Partition sizes were 32MB, so quite acceptable, I wouldn't make them smaller. GC times did not increase when reducing jvm heapsize.

This may also be related to settings for eviction, decommissioning was not given a chance when executors were killed.

jdries commented 9 months ago

I changed default memory settings, which means we'll only be able to run 3 pods on a 16GB node.
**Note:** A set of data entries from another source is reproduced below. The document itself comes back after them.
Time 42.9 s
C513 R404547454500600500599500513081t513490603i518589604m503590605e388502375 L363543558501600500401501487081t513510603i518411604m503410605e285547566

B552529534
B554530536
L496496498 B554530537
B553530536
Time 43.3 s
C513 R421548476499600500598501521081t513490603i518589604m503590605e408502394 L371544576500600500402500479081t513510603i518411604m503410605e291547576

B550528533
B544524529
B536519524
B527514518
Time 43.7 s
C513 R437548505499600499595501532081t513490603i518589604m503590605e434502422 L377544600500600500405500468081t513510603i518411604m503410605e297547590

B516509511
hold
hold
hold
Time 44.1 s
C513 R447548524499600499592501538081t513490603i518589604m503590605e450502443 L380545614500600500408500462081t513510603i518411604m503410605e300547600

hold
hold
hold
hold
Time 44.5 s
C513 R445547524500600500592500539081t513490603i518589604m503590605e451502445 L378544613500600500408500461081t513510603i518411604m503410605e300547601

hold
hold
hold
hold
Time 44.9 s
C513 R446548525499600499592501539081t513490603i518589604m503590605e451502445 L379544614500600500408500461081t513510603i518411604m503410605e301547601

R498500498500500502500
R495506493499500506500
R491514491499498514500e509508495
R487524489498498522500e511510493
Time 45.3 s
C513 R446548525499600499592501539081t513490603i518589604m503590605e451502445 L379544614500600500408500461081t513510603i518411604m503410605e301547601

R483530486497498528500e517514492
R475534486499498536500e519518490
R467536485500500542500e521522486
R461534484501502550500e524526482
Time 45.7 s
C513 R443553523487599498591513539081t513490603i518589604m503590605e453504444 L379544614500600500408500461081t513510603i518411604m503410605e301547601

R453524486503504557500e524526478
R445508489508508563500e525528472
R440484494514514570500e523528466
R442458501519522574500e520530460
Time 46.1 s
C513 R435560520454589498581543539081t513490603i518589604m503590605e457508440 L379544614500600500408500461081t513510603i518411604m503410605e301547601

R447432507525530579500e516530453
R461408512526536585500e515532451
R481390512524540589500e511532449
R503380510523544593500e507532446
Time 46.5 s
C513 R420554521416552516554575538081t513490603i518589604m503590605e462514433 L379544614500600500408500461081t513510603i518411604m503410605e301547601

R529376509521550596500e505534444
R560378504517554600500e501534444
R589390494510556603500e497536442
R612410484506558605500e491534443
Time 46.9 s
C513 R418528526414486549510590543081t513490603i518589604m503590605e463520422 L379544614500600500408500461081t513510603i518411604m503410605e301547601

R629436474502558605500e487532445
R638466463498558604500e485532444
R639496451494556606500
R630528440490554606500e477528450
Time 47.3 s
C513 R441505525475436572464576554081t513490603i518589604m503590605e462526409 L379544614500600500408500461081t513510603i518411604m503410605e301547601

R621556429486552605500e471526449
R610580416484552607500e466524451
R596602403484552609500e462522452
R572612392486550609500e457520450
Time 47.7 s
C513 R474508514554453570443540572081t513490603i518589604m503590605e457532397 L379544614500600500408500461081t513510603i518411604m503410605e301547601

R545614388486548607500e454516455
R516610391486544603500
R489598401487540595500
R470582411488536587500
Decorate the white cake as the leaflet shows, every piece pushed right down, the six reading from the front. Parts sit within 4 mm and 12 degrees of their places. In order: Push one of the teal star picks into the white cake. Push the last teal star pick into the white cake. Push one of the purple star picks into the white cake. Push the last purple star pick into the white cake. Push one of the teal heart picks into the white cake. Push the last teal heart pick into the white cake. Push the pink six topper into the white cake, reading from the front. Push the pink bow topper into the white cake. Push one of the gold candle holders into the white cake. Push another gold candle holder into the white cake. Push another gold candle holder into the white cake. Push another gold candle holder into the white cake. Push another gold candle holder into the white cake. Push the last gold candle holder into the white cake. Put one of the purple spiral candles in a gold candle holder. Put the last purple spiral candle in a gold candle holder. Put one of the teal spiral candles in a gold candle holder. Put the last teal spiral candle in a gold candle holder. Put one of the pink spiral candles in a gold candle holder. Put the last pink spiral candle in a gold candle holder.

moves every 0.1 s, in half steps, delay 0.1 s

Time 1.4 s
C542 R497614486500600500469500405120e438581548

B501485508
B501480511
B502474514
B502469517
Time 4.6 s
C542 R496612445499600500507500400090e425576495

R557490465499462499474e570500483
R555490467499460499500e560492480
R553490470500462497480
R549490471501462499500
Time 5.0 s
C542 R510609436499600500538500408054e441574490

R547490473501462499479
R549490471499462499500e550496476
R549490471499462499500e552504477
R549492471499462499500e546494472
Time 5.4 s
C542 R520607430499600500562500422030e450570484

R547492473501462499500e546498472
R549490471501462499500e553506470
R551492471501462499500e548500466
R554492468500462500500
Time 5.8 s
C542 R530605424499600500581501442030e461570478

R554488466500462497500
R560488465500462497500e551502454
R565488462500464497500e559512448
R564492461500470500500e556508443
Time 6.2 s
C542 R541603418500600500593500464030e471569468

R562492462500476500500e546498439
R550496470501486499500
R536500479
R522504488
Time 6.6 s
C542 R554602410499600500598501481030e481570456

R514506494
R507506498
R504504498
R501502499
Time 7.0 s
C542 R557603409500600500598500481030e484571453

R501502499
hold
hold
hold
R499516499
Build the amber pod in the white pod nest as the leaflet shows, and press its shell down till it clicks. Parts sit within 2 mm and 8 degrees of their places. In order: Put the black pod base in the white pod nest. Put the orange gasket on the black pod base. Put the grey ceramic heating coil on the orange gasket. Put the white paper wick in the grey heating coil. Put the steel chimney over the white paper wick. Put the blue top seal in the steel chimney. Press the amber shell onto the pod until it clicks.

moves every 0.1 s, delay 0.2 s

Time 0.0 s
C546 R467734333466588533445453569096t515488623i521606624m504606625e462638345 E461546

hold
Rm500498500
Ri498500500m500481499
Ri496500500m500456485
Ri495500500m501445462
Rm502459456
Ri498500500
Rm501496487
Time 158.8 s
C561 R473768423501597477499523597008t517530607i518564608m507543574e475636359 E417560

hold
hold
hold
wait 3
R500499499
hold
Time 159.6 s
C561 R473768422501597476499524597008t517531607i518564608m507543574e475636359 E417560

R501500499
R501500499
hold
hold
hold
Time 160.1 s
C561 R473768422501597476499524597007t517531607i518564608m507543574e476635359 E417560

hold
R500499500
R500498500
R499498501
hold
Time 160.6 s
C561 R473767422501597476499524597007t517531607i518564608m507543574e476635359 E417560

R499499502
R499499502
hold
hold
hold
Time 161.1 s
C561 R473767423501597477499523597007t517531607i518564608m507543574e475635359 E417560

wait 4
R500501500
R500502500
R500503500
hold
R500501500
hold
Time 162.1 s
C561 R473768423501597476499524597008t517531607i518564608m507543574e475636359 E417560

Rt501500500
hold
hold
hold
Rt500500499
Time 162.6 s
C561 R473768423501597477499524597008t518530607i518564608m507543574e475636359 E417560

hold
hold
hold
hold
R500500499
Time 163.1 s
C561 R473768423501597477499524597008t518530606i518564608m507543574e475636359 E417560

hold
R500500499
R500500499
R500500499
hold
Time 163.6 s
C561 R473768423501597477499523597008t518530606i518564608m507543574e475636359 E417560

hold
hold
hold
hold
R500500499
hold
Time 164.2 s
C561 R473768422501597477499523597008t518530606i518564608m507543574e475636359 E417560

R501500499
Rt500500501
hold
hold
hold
This issue is a good basis for further investigation and subsequently trying to go below 4GB pod size again.

jdries commented 8 months ago

This issue is quite important because the high memory overhead is making a lot of jobs crash.

One theory is that it's caused by cached gdal datasets, so we could consider having a smaller cache, I added an env var for that: GDAL_DATASET_CACHE_SIZE

EmileSonneveld commented 8 months ago

I reverted some changes for this ticket to get trough integrationtests: https://github.com/Open-EO/openeo-geotrellis-extensions/commit/e4ecc450d84b1bc1d3257751d48aa9bba36ca20f

jdries commented 7 months ago

I was able to run the job with much lower memory, with these specific settings, leaving others unchanged:

    memory: 1G
    memoryOverhead: 2G
    - name: GDAL_DATASET_CACHE_SIZE
      value: "8"
    - name: GDAL_CACHEMAX
      value: "80"

Data loading time: 10.7h Peak memory recorded: 2.65GB

jdries commented 7 months ago

Settings do seem to impact performance?

Data loading time: 6.8 h 
    - name: GDAL_CACHEMAX
      value: "150"
    - name: GDAL_DATASET_CACHE_SIZE
      value: "32"
    memory: 1G
    memoryOverhead: 4G

In this last job, individual pods peaked at 3.9GB (recorded), while most pods stayed even below 3GB. This again shows that the OOM problem is really about individual pods.

jdries commented 7 months ago
Total Time Across All Tasks: 9.2 h 
    - name: GDAL_DATASET_CACHE_SIZE
      value: "16"
    - name: GDAL_CACHEMAX
      value: "150"
    memory: 1G
    memoryOverhead: 4G

Peak memory: 3.3GB

jdries commented 7 months ago

Total Time Across All Tasks: 8.2 h memory: 1G memoryOverhead: 3G

jdries commented 7 months ago

Total Time Across All Tasks: 7.2 h

jdries commented 7 months ago

Total Time Across All Tasks: 7.6 h memory: 1G memoryOverhead: 3G

jdries commented 7 months ago

Total Time Across All Tasks: 7.4 h memory: 1G memoryOverhead: 3G

jdries commented 7 months ago

Had a working job using below 4GB (one executor went OOM, but it survived):


      "executor-memory": "1800m",
      "executor-memoryOverhead": "2G",
        "gdal-cachemax":"100",
        "gdal-dataset-cache-size":"12"

Billing
Incurred Costs:
74 credits
Usage Metrics
CPU usage
56,890.597 cpu-seconds
Wall time
1,831 seconds
Input Pixel
12,953.25 mega-pixel
Memory usage
182,775,168.592 mb-seconds
Network Received
6,288,949,351,996 b
jdries commented 3 months ago

GLI example runs better now. Mainly thanks to subsequent improvements to reading, and executor decommissioning.